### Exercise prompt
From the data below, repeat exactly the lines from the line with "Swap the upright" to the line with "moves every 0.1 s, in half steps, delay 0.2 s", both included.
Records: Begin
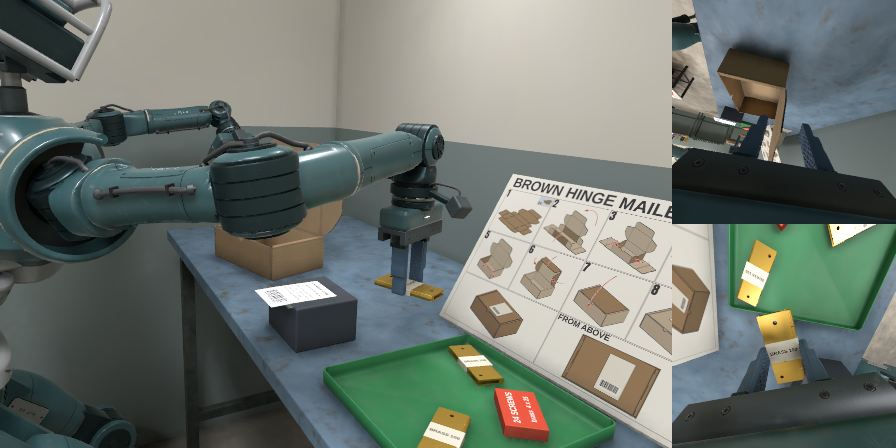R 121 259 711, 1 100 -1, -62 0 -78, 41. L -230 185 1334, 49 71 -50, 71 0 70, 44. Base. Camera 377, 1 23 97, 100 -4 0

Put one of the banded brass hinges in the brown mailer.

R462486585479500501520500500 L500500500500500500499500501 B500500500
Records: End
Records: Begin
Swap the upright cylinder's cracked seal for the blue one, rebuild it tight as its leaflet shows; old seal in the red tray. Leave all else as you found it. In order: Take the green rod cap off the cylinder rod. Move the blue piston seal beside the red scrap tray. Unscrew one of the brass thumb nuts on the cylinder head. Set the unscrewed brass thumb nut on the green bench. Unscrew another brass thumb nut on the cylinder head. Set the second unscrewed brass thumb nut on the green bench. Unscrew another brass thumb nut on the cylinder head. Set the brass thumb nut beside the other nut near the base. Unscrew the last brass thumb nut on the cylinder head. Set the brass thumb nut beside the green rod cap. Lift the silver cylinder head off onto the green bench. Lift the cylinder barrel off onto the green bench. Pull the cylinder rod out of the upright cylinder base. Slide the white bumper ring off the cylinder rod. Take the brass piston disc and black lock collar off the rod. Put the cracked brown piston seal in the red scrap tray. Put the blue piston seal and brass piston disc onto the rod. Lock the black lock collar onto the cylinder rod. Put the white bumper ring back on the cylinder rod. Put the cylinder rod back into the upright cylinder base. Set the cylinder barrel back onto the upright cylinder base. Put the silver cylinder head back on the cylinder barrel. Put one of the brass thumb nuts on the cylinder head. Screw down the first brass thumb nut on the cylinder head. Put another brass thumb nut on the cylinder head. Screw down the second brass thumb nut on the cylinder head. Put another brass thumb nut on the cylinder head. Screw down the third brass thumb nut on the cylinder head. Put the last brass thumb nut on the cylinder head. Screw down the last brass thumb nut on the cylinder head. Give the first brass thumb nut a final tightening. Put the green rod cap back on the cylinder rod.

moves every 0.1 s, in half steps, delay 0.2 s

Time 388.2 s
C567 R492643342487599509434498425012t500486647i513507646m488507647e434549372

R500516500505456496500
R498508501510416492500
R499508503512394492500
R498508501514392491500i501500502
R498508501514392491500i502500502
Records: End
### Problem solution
Swap the upright cylinder's cracked seal for the blue one, rebuild it tight as its leaflet shows; old seal in the red tray. Leave all else as you found it. In order: Take the green rod cap off the cylinder rod. Move the blue piston seal beside the red scrap tray. Unscrew one of the brass thumb nuts on the cylinder head. Set the unscrewed brass thumb nut on the green bench. Unscrew another brass thumb nut on the cylinder head. Set the second unscrewed brass thumb nut on the green bench. Unscrew another brass thumb nut on the cylinder head. Set the brass thumb nut beside the other nut near the base. Unscrew the last brass thumb nut on the cylinder head. Set the brass thumb nut beside the green rod cap. Lift the silver cylinder head off onto the green bench. Lift the cylinder barrel off onto the green bench. Pull the cylinder rod out of the upright cylinder base. Slide the white bumper ring off the cylinder rod. Take the brass piston disc and black lock collar off the rod. Put the cracked brown piston seal in the red scrap tray. Put the blue piston seal and brass piston disc onto the rod. Lock the black lock collar onto the cylinder rod. Put the white bumper ring back on the cylinder rod. Put the cylinder rod back into the upright cylinder base. Set the cylinder barrel back onto the upright cylinder base. Put the silver cylinder head back on the cylinder barrel. Put one of the brass thumb nuts on the cylinder head. Screw down the first brass thumb nut on the cylinder head. Put another brass thumb nut on the cylinder head. Screw down the second brass thumb nut on the cylinder head. Put another brass thumb nut on the cylinder head. Screw down the third brass thumb nut on the cylinder head. Put the last brass thumb nut on the cylinder head. Screw down the last brass thumb nut on the cylinder head. Give the first brass thumb nut a final tightening. Put the green rod cap back on the cylinder rod.

moves every 0.1 s, in half steps, delay 0.2 s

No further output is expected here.